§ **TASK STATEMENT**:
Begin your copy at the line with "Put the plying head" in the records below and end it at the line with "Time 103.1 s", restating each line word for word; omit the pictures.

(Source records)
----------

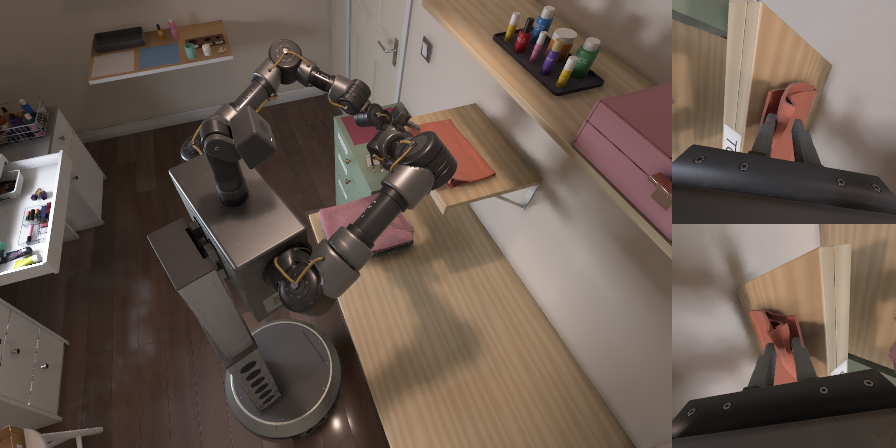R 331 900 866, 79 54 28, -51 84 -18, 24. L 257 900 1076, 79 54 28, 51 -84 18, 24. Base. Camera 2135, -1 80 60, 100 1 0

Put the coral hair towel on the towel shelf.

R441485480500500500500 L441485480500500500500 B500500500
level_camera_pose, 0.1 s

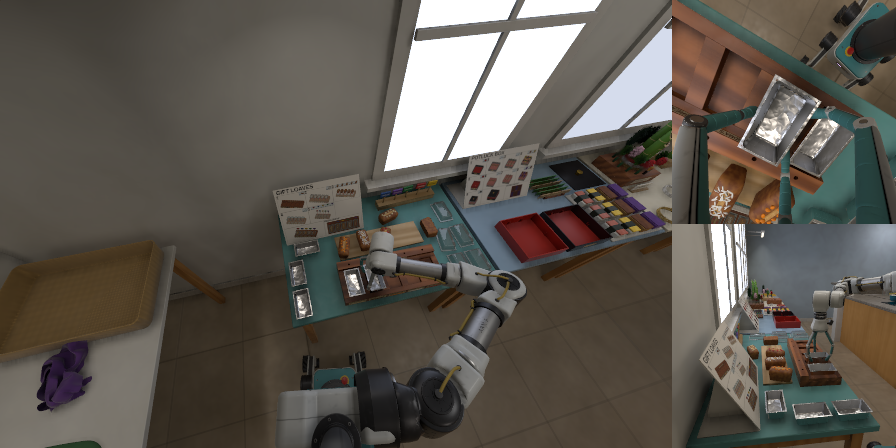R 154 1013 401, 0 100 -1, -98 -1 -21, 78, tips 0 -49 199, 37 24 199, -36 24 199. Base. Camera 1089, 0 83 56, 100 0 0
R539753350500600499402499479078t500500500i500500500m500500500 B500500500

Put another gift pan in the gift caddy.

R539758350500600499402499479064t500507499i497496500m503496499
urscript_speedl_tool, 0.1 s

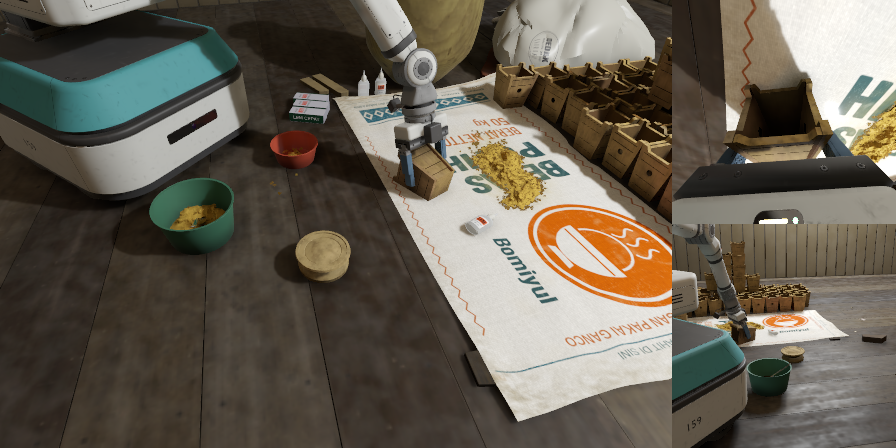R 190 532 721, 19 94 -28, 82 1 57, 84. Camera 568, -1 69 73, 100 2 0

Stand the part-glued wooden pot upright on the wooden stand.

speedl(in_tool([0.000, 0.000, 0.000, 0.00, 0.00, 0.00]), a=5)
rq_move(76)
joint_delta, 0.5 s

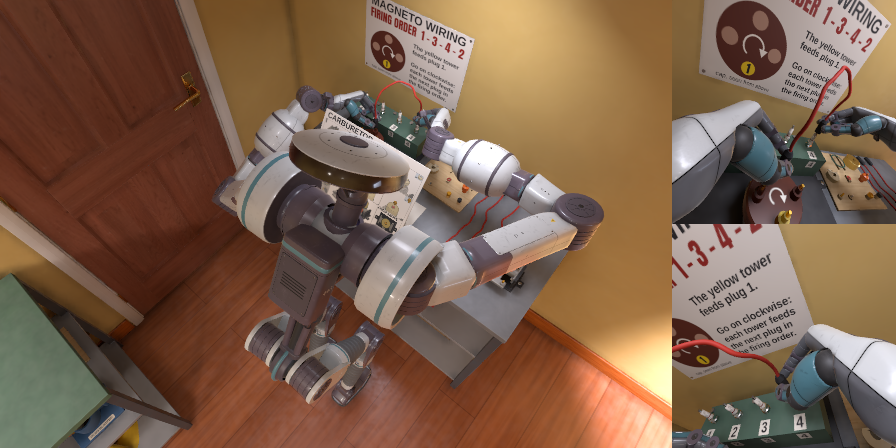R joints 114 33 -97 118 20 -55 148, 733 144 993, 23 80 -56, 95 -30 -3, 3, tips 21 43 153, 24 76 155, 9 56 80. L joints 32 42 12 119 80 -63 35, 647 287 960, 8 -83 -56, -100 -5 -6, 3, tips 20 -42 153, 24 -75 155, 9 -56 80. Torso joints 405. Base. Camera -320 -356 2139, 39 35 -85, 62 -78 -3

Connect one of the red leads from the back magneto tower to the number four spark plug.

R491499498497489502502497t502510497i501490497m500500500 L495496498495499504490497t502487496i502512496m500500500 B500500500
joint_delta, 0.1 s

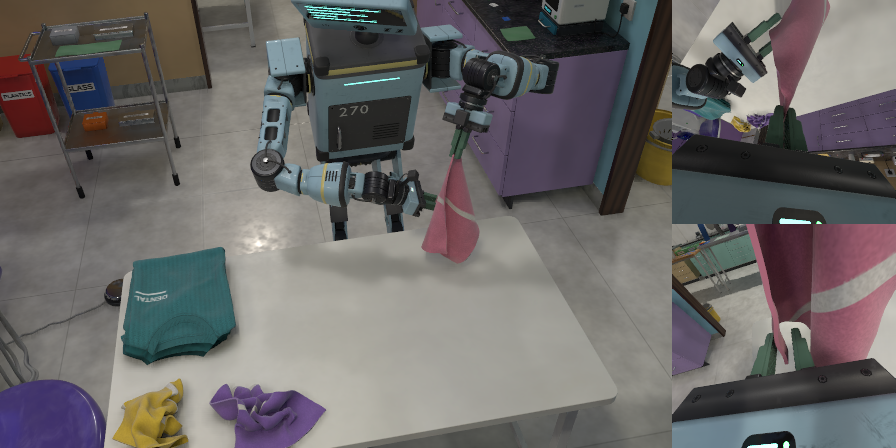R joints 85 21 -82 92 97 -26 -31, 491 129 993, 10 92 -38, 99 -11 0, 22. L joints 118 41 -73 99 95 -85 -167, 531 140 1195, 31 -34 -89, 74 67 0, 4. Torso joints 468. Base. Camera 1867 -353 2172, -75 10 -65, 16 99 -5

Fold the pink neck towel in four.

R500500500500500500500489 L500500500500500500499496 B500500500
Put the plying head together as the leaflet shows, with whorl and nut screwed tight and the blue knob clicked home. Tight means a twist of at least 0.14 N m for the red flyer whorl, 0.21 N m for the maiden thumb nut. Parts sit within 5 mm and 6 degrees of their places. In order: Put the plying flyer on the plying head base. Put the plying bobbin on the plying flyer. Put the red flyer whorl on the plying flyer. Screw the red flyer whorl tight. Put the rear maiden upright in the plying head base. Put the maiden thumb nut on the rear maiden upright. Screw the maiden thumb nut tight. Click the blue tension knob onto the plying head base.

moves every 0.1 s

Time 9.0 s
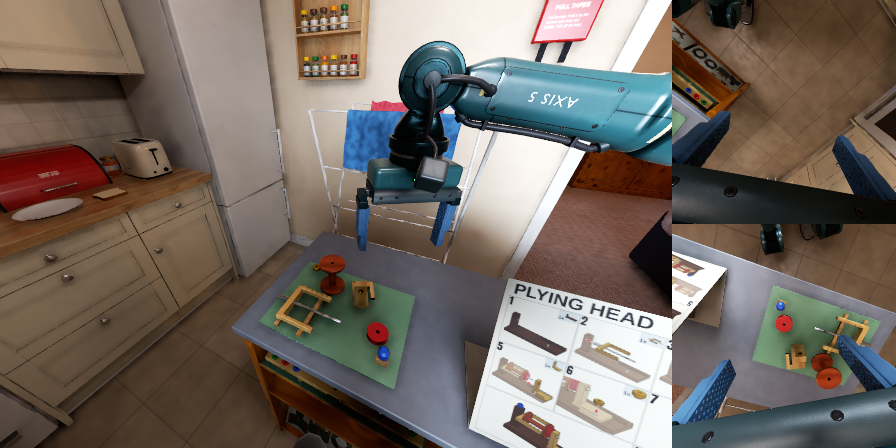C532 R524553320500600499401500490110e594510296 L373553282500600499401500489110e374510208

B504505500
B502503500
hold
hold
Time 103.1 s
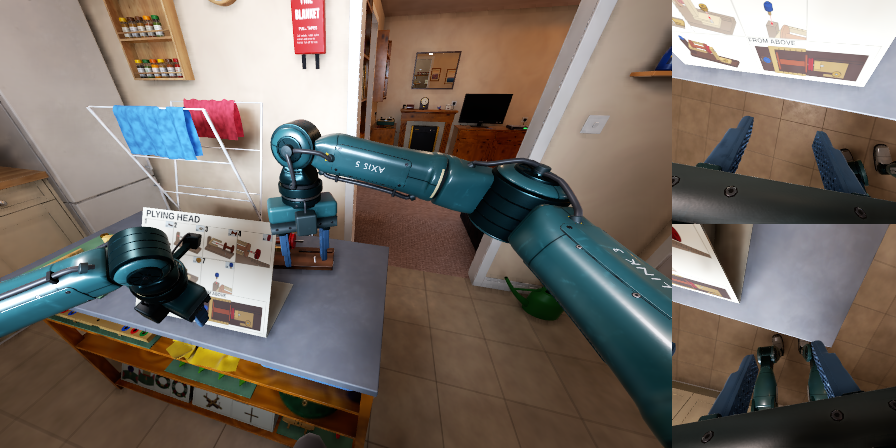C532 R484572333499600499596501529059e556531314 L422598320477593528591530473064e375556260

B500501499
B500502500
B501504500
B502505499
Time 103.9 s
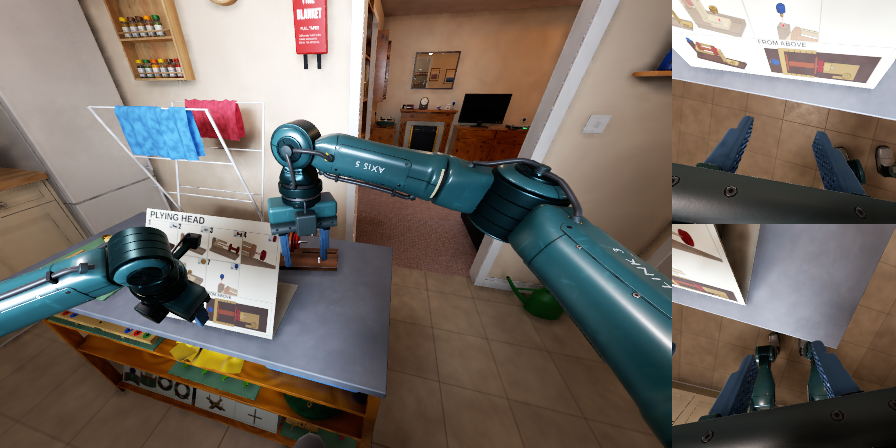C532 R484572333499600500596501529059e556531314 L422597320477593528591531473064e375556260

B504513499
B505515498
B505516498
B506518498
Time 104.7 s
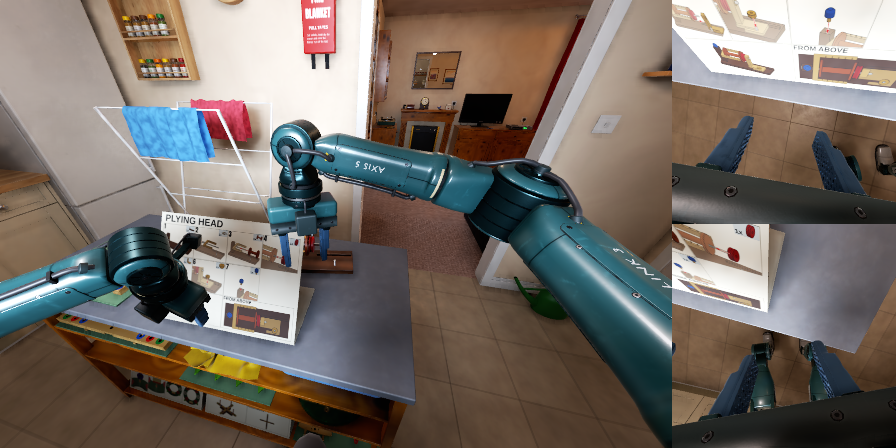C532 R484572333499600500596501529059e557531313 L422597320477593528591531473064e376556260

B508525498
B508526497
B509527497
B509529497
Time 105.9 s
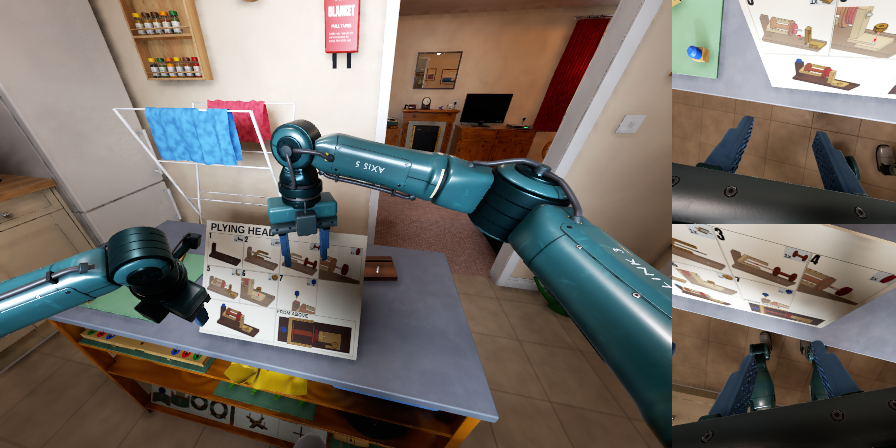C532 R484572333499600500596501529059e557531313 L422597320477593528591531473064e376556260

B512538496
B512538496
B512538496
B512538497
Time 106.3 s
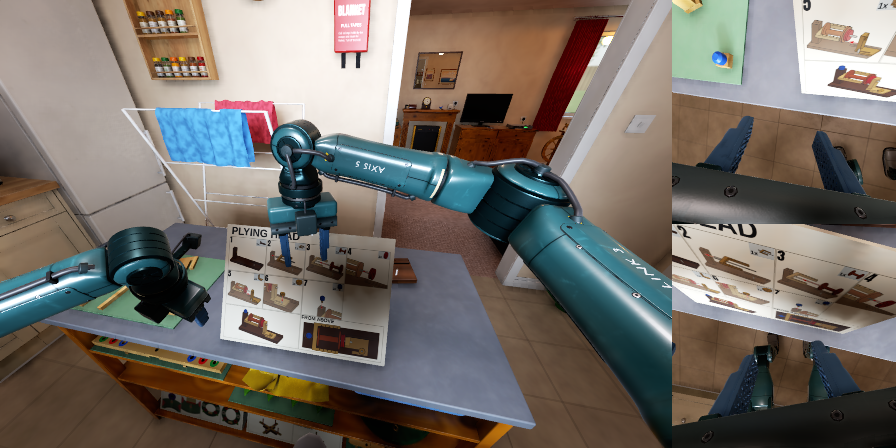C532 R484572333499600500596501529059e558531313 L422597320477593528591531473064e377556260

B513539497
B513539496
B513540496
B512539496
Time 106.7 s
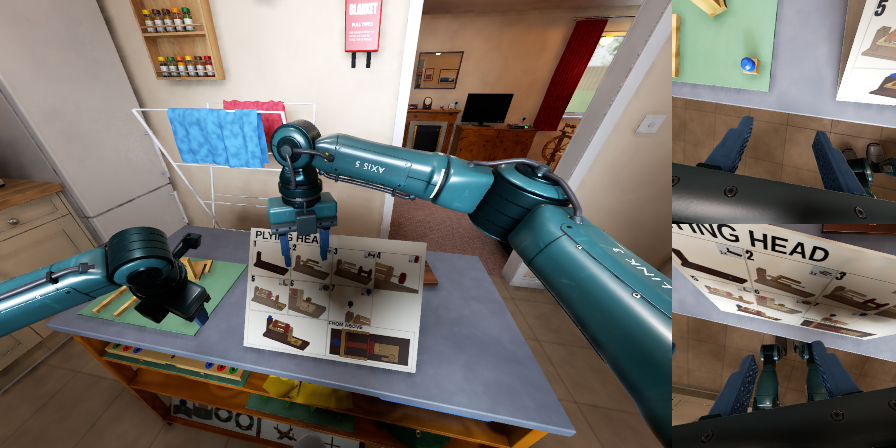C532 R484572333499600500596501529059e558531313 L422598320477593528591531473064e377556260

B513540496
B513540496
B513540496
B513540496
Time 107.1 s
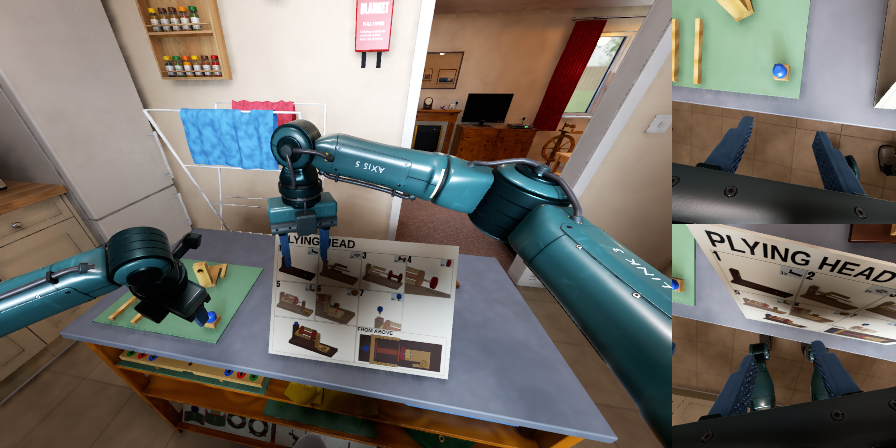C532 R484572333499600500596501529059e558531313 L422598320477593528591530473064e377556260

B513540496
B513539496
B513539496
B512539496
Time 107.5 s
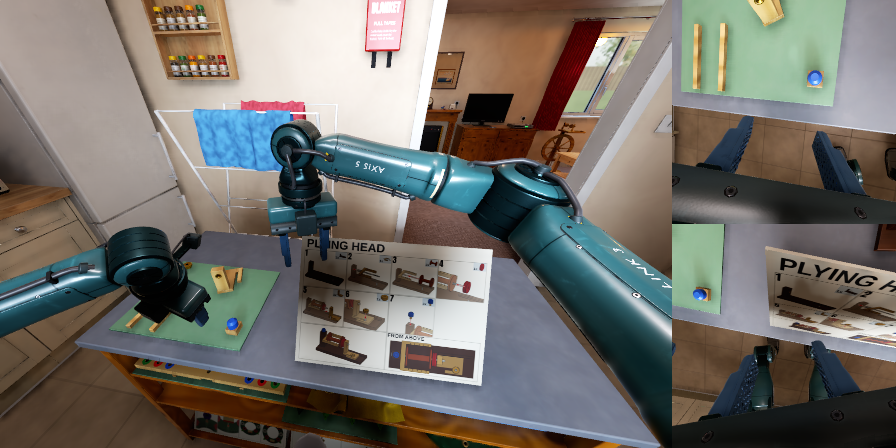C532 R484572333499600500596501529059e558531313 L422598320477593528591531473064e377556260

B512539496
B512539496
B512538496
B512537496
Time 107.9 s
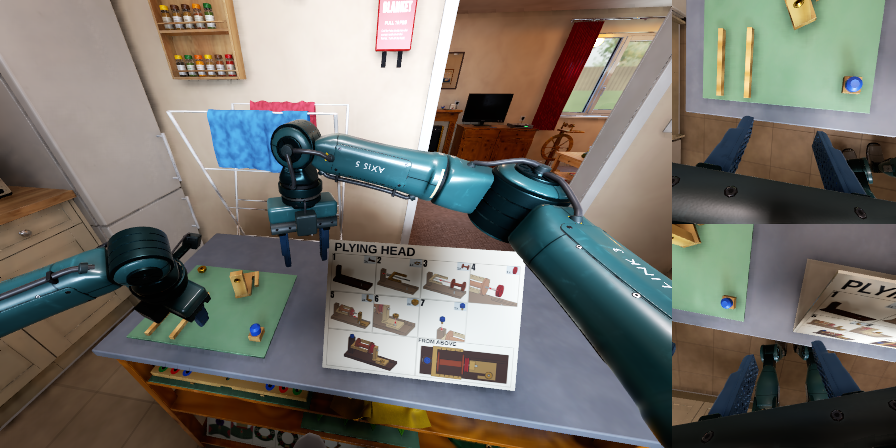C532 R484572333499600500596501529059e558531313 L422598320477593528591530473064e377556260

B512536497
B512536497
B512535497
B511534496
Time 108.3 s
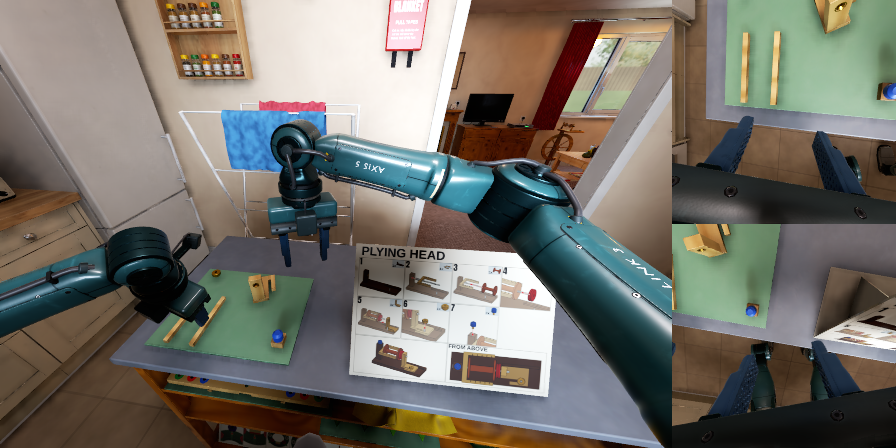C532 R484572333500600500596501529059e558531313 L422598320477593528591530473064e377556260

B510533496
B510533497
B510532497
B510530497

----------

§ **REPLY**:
Put the plying head together as the leaflet shows, with whorl and nut screwed tight and the blue knob clicked home. Tight means a twist of at least 0.14 N m for the red flyer whorl, 0.21 N m for the maiden thumb nut. Parts sit within 5 mm and 6 degrees of their places. In order: Put the plying flyer on the plying head base. Put the plying bobbin on the plying flyer. Put the red flyer whorl on the plying flyer. Screw the red flyer whorl tight. Put the rear maiden upright in the plying head base. Put the maiden thumb nut on the rear maiden upright. Screw the maiden thumb nut tight. Click the blue tension knob onto the plying head base.

moves every 0.1 s

Time 9.0 s
C532 R524553320500600499401500490110e594510296 L373553282500600499401500489110e374510208

B504505500
B502503500
hold
hold
Time 103.1 s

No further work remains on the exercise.